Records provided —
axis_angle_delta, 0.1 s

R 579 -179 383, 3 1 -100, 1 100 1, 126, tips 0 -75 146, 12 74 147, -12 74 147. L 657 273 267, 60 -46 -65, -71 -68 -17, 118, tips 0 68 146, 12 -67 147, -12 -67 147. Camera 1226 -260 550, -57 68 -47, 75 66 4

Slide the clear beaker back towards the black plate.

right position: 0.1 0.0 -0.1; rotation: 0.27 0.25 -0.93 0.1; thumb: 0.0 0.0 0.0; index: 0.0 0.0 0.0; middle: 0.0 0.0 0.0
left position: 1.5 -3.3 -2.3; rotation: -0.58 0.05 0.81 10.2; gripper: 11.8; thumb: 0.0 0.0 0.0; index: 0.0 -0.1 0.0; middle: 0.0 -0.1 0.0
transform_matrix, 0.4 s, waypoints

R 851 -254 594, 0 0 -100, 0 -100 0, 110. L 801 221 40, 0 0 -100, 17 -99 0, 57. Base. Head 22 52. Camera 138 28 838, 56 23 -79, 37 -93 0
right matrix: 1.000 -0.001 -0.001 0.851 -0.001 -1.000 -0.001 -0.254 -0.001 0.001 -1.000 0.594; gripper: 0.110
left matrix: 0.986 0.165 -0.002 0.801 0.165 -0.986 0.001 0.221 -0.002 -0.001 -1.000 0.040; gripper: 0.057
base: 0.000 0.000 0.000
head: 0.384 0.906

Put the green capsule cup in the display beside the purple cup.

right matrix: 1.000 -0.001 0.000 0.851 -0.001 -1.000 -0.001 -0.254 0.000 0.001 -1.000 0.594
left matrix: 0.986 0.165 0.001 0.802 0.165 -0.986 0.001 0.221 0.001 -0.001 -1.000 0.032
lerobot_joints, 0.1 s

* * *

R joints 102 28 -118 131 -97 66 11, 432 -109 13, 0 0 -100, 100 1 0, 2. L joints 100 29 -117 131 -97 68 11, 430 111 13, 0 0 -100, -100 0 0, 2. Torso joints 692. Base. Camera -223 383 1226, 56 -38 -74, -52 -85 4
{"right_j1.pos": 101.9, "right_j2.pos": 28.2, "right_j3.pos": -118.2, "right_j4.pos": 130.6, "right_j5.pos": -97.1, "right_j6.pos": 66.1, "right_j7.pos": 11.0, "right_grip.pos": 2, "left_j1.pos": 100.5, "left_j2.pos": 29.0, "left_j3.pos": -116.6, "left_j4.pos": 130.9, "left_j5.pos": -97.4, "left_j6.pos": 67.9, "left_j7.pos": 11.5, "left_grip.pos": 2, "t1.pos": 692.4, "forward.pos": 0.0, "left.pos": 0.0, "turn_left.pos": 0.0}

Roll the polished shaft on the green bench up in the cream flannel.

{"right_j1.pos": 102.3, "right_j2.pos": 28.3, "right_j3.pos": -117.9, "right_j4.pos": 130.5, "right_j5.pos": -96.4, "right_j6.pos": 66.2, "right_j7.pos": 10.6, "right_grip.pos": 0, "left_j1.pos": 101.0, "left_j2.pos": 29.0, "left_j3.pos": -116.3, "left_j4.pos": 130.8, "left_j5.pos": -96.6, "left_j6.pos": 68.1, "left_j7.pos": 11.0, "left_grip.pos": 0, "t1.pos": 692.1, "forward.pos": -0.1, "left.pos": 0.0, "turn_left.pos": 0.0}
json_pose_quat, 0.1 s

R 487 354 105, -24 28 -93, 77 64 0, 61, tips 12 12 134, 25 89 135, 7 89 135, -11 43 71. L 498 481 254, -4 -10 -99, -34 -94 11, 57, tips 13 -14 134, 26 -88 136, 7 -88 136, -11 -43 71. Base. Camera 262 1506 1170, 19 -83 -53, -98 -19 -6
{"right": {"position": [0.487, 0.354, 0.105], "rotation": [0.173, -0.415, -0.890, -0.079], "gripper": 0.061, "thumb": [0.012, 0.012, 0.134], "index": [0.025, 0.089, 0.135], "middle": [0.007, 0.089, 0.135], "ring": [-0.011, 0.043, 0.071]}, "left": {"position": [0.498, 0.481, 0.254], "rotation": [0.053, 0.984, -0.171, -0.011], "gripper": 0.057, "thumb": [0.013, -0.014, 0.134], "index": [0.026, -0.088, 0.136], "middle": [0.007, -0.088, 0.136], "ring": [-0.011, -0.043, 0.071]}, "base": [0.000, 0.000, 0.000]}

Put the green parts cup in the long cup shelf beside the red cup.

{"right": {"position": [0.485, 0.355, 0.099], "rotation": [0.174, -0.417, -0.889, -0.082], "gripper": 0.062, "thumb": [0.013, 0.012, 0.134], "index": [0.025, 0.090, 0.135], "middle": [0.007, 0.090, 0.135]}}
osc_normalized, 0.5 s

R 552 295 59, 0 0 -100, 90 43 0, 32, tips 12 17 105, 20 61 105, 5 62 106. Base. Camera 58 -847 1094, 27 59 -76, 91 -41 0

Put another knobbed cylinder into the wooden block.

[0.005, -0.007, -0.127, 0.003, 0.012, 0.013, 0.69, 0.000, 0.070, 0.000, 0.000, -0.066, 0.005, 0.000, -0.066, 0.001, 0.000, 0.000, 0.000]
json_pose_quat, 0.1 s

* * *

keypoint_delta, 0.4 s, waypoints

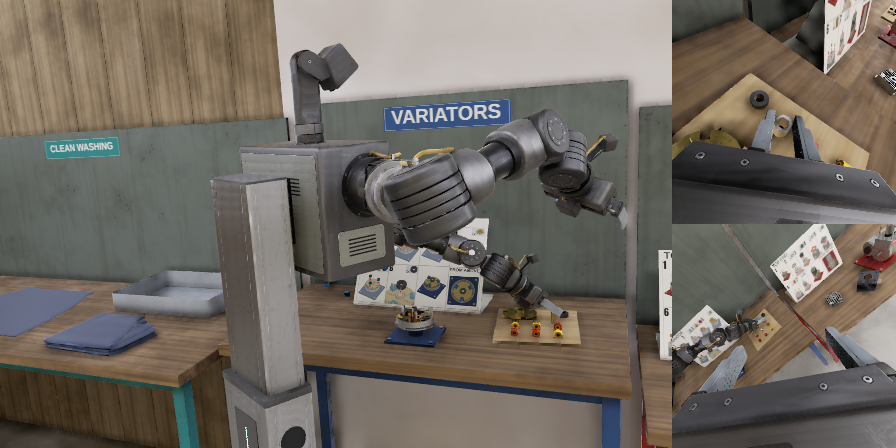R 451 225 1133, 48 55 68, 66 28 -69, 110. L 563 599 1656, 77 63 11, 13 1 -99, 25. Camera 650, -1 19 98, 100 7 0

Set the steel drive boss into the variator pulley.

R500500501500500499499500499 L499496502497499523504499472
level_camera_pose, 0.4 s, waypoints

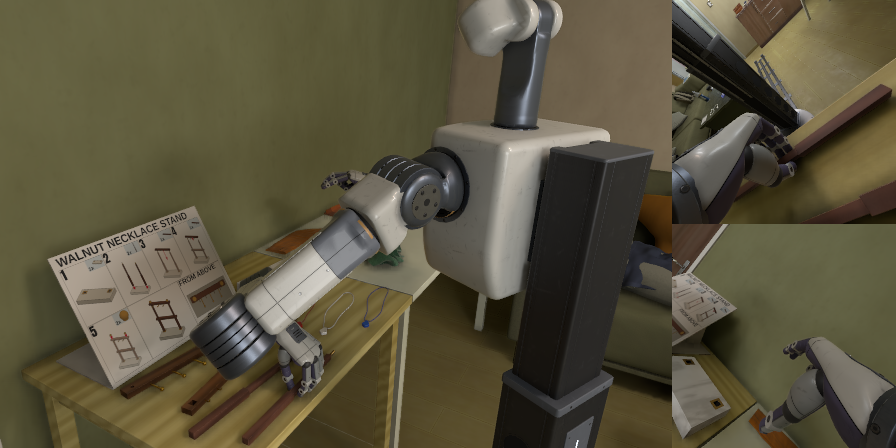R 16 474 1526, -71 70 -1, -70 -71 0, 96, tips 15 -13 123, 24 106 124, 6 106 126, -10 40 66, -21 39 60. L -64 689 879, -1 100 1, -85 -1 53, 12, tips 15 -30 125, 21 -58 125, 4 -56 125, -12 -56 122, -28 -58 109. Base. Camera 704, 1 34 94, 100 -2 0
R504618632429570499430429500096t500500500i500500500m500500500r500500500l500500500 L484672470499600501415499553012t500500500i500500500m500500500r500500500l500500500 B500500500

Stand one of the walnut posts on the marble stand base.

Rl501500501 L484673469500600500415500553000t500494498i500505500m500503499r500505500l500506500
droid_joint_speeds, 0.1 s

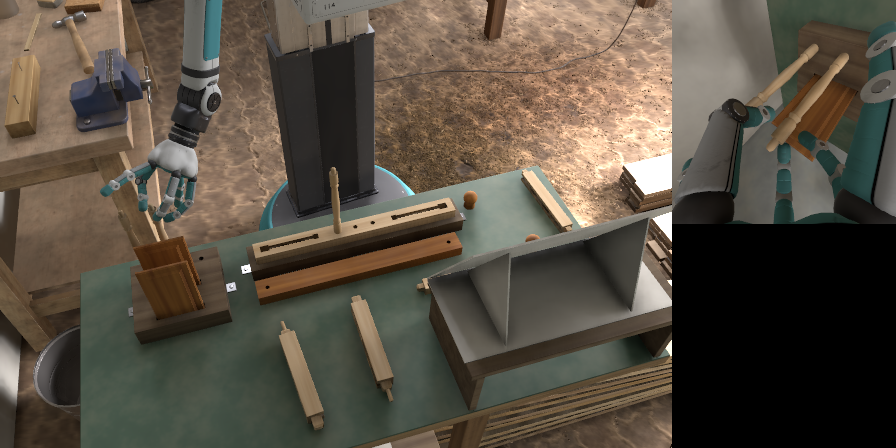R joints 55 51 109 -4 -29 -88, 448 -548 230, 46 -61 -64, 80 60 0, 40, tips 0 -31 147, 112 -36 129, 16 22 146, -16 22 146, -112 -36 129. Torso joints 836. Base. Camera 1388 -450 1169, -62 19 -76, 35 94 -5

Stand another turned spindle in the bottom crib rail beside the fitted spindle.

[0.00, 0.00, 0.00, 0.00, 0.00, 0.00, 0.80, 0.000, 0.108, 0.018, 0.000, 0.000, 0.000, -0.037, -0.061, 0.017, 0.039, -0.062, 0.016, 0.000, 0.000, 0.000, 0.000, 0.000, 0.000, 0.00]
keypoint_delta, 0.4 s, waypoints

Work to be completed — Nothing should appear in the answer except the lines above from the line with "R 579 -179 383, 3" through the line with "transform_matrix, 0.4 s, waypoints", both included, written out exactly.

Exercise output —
R 579 -179 383, 3 1 -100, 1 100 1, 126, tips 0 -75 146, 12 74 147, -12 74 147. L 657 273 267, 60 -46 -65, -71 -68 -17, 118, tips 0 68 146, 12 -67 147, -12 -67 147. Camera 1226 -260 550, -57 68 -47, 75 66 4

Slide the clear beaker back towards the black plate.

right position: 0.1 0.0 -0.1; rotation: 0.27 0.25 -0.93 0.1; thumb: 0.0 0.0 0.0; index: 0.0 0.0 0.0; middle: 0.0 0.0 0.0
left position: 1.5 -3.3 -2.3; rotation: -0.58 0.05 0.81 10.2; gripper: 11.8; thumb: 0.0 0.0 0.0; index: 0.0 -0.1 0.0; middle: 0.0 -0.1 0.0
transform_matrix, 0.4 s, waypoints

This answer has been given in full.